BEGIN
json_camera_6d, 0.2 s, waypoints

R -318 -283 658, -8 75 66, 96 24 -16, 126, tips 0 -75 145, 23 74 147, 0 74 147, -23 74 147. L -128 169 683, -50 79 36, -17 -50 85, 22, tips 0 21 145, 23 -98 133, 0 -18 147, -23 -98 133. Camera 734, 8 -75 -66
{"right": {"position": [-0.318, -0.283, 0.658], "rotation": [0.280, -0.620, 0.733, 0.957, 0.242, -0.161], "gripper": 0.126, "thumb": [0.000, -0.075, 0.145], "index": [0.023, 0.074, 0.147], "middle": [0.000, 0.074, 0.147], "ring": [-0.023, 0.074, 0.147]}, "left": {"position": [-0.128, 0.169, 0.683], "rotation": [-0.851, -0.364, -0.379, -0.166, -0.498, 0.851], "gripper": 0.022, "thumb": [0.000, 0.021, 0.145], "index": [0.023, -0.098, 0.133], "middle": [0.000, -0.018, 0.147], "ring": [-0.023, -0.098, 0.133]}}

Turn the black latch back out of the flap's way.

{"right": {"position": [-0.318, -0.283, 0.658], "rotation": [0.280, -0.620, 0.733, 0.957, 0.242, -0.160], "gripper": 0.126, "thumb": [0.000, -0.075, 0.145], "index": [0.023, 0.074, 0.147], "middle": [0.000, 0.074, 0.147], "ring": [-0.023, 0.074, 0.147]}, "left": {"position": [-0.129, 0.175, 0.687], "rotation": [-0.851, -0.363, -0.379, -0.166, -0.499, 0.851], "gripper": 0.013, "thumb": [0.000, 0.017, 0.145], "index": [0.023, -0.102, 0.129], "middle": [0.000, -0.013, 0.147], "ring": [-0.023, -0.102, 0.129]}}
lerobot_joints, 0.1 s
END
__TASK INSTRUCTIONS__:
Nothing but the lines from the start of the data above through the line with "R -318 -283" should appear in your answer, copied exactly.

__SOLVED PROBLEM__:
json_camera_6d, 0.2 s, waypoints

R -318 -283 658, -8 75 66, 96 24 -16, 126, tips 0 -75 145, 23 74 147, 0 74 147, -23 74 147. L -128 169 683, -50 79 36, -17 -50 85, 22, tips 0 21 145, 23 -98 133, 0 -18 147, -23 -98 133. Camera 734, 8 -75 -66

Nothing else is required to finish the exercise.